Ireland and Latvia have a very special connection. Over the last almost 20 years since Latvia became an EU member state, a large number of its people have emigrated and found a new home in Ireland. As of 2016, according to the data by the Irish Central Statistics Office, there were around 20,000 Latvians living in Ireland. Many Latvian kids are born and brought up in another country, which raises the questions historian Gints Apals asks in the afterword of Noel Lyons and Skarleta Feierabends poetry book Voices on the Bridge: “Where exactly is home? Where will home be after ten or twenty years. How long will this land be a temporary abode or will I be here forever? Is it possible to belong to two homelands – old and new?”
The book was released last spring, which is when I got my copy sincerly signed by the authors; however, it took me a long time to finally sit down and write about it; the upcoming St. Patrick’s day we always celebrate at home due to my husband’s many family members living in Ireland was the biggest motivation for this finally to happen.
Noel Lyons is an Irish musician, poet, historian and teacher, and lives an active social life. Skarleta Feierabends is Latvian: she is Chairperson of LatWest Association in Ireland. Voices on the Bridge contains poems in three languages – Irish, English and Latvian — and it is meant to build a bridge between these two cultures that are similar and different in their own ways.

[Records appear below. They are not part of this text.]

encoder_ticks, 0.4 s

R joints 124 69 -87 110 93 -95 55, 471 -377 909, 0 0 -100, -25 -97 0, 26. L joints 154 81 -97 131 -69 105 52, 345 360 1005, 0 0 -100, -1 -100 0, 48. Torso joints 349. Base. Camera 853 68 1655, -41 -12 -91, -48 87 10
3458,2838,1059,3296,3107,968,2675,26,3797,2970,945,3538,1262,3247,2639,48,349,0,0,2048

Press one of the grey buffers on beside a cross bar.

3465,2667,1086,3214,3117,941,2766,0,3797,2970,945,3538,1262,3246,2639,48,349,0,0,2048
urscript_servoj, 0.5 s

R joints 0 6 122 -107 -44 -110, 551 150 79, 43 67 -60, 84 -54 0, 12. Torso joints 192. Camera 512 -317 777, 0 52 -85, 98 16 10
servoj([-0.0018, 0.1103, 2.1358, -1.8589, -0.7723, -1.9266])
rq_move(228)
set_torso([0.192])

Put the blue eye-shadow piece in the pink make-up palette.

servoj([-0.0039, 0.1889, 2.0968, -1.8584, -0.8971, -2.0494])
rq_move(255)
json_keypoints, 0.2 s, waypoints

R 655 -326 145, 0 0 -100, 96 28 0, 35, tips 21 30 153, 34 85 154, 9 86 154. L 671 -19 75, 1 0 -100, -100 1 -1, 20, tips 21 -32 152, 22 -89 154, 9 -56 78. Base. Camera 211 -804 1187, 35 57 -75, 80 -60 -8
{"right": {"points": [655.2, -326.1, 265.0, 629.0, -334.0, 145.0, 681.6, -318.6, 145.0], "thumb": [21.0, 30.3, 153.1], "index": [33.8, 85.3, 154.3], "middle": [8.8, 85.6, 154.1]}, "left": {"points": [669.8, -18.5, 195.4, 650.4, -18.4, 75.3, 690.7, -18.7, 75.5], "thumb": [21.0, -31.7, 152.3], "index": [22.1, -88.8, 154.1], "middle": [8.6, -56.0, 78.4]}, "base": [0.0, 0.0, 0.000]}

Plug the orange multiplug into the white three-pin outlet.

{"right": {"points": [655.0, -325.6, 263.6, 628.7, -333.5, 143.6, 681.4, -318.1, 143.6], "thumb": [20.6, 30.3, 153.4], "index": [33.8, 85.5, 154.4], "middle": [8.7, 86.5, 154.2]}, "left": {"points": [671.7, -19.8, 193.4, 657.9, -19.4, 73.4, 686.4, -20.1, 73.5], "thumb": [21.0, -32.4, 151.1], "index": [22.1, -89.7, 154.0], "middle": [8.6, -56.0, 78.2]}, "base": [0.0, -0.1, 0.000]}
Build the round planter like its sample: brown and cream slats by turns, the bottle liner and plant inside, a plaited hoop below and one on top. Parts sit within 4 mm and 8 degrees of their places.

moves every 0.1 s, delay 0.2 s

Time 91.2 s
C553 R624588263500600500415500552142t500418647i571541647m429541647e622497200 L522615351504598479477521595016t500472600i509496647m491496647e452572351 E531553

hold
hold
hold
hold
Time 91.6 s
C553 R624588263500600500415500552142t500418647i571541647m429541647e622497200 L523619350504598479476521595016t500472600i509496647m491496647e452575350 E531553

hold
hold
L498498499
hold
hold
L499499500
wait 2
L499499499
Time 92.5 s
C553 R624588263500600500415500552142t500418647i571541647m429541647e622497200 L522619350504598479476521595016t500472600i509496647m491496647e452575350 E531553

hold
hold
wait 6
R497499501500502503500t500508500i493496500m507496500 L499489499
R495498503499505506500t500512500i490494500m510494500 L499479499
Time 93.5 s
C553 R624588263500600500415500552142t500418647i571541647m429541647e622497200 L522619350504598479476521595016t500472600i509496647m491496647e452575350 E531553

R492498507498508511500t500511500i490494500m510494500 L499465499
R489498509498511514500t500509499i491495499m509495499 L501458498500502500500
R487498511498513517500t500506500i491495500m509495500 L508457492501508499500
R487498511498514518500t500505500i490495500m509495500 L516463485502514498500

The main motif of this poetry collection is love. It is love for your land, people and life in general that brings both a lot of happiness and joy, as well as suffering and sadness. The other constantly present motif is time – seeing the present through the lens of the past. Both motifs appear in the poem “Mayfly”:
No greater gift than love I give
As I take her sacred hand
My love it lives forever
For my beauty and my land
My other love is freedom
I have known it for six days
I lived so I could see them
I will die within its gaze
Old trees bend and wither
Old men wrinkle and turn gray
Mayfly beauty like my love
Live a lifetime in a day. (27.)
Both Noel Lyons and Skarleta Feierabends, being closely related to the music in their lives, have created a very musical work. Since a lot of the poems have melodies, they have quite different arrangements when performed as songs in front of a new cultural audience. Latvian schlager musician Gunārs Meijers’ song “Manai tautai”, translated as “My people” and performed by Noel Lyons, ) is one of these examples.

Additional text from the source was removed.